1. The Defendants shall jointly and severally pay to the Plaintiff KRW 60,000,000 and the interest rate thereon from December 1, 2012 to the date of full payment.

Reasons

1. Determination as to the cause of claim

A. Fact 1) Defendant B Co., Ltd. (hereinafter “Defendant Company”)

(1) On May 21, 2012, Defendant C, the actual operator of Defendant C, paid KRW 60 million to D on behalf of the Defendant Company up to November 30, 2012, and agreed to pay the said amount at an annual interest rate of 25% from the day following the payment date to the day of full payment, if the said amount was not paid until the payment date, Defendant C agreed to pay the said amount at an annual interest rate of 25%. Defendant C jointly and severally guaranteed the Defendant Company’s obligation to pay the said agreed amount to the Plaintiff (hereinafter “instant agreed amount”).

(2) On April 26, 2018, D transferred to the Plaintiff the instant obligation to the Defendants. Around May 4, 2018, D notified the Defendant Company of the transfer of the obligation to Defendant C, and on May 16, 2018, the said notification reached the Defendants around that time.

[Reasons for Recognition] Each entry of Gap evidence Nos. 1 through 4, the purport of the whole pleadings

B. According to the above facts of determination, barring any special circumstance, the Defendants are jointly and severally liable to pay the Plaintiff, the assignee of the instant agreed amount, the amount of KRW 60 million, and the amount of interest calculated at the interest rate of 15% per annum, calculated from December 1, 2012 to the date of full payment, which is the day following the payment date, to the Plaintiff.

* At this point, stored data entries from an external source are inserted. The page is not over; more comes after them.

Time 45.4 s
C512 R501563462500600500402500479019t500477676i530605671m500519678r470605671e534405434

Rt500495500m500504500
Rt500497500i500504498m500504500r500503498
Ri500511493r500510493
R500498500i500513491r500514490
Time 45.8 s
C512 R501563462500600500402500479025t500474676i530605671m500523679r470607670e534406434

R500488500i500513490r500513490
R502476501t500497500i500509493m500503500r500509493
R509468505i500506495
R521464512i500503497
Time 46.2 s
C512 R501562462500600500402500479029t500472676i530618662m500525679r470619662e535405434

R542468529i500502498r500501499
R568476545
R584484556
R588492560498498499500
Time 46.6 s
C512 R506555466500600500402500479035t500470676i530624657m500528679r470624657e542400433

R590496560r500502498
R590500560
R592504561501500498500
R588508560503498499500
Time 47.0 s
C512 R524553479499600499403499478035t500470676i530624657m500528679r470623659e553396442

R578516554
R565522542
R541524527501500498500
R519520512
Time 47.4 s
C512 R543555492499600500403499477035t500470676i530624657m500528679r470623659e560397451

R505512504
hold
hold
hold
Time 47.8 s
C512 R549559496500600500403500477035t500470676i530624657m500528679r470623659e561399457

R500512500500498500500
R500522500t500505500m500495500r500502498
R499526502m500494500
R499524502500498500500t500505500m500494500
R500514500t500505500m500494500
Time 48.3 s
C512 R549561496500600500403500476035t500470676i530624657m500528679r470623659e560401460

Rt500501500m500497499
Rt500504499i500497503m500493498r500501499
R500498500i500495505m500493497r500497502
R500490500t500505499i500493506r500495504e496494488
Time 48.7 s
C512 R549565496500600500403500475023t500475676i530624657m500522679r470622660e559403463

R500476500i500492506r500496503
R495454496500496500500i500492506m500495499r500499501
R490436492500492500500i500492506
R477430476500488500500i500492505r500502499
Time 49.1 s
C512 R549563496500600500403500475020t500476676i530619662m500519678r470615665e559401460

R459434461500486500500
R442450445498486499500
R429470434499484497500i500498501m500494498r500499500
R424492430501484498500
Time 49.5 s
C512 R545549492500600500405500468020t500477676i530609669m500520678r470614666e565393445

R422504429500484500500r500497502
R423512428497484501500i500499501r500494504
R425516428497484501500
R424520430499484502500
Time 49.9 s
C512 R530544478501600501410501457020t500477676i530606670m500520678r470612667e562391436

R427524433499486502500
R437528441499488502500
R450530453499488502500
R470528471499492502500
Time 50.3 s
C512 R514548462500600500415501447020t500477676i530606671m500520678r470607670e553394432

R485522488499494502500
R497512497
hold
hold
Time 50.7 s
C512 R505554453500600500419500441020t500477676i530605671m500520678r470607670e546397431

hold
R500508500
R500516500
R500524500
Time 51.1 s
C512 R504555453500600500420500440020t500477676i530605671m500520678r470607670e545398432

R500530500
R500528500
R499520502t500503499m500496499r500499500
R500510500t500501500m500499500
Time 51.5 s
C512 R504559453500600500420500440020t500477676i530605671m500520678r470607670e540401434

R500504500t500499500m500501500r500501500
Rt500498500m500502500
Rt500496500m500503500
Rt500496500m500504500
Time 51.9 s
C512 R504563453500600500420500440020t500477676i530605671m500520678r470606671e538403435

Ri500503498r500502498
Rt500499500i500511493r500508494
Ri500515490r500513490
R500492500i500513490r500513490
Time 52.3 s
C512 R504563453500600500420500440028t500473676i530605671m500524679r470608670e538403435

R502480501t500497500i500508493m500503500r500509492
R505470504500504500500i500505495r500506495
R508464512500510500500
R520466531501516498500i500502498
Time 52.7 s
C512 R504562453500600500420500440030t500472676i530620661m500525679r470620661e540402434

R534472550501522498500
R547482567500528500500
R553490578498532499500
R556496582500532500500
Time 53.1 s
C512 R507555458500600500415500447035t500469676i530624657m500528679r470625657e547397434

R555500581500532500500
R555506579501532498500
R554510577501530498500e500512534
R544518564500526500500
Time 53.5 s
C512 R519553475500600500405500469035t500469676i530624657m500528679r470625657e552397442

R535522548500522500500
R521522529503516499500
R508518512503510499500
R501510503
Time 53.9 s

2. Judgment on the defendants' assertion

A. As to this, Defendant C did not have agreed to pay KRW 60 million to D as above, so the claim of this case is a claim with no substance. Thus, Defendant C did not have any other counter-proof evidence to reverse the facts acknowledged earlier. Thus, Defendant C’s above assertion is without merit.

B. In addition, the representative director E of the defendant company has already discontinued his business and it is merely a representative director under the name of the defendant company and the plaintiff's claim of this case is not against the defendant company.